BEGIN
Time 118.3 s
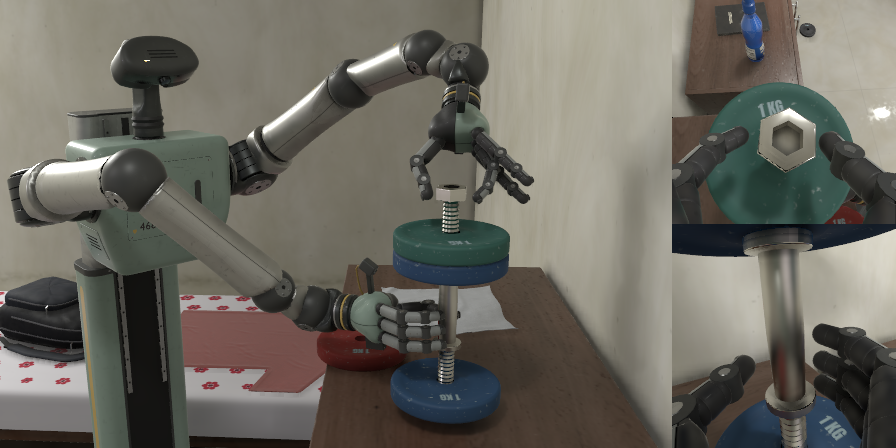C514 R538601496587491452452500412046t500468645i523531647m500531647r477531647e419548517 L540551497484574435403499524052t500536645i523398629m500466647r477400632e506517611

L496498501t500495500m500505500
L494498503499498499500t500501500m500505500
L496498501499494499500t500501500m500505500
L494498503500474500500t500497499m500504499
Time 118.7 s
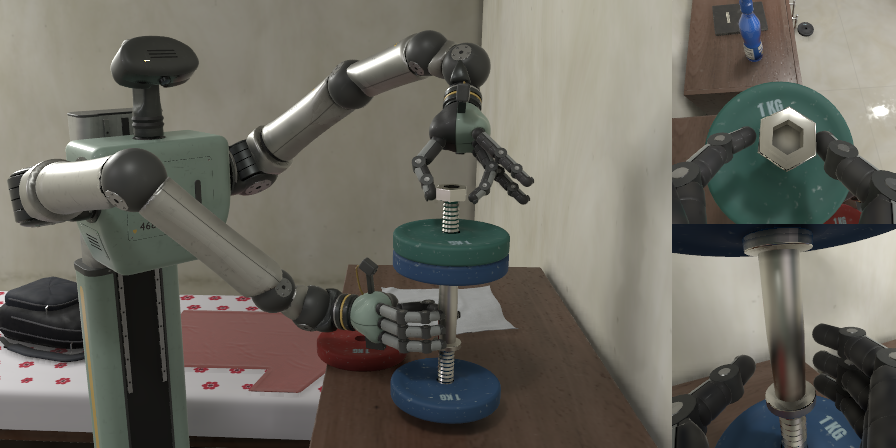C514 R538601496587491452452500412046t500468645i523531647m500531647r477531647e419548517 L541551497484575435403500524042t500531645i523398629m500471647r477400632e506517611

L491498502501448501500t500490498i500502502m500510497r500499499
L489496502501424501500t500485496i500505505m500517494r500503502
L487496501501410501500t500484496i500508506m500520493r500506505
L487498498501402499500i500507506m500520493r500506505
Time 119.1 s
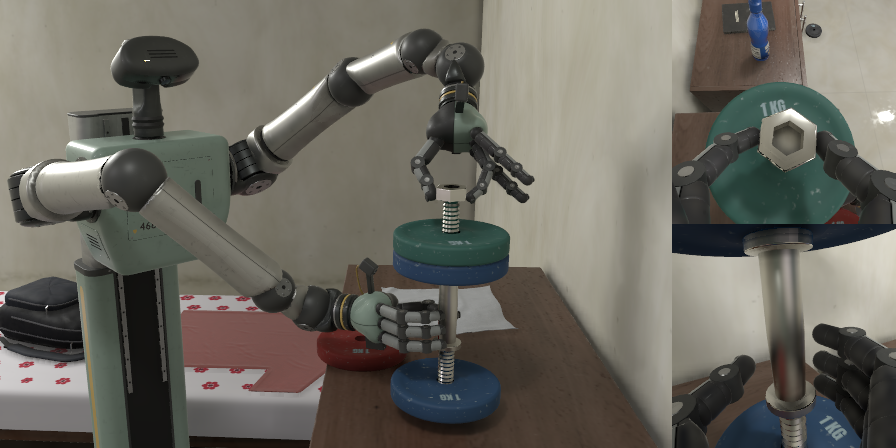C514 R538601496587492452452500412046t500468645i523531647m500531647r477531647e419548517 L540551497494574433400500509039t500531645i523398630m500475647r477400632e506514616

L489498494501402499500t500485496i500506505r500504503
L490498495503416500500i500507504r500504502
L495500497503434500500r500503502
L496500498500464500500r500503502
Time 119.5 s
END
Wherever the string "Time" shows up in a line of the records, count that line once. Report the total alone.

4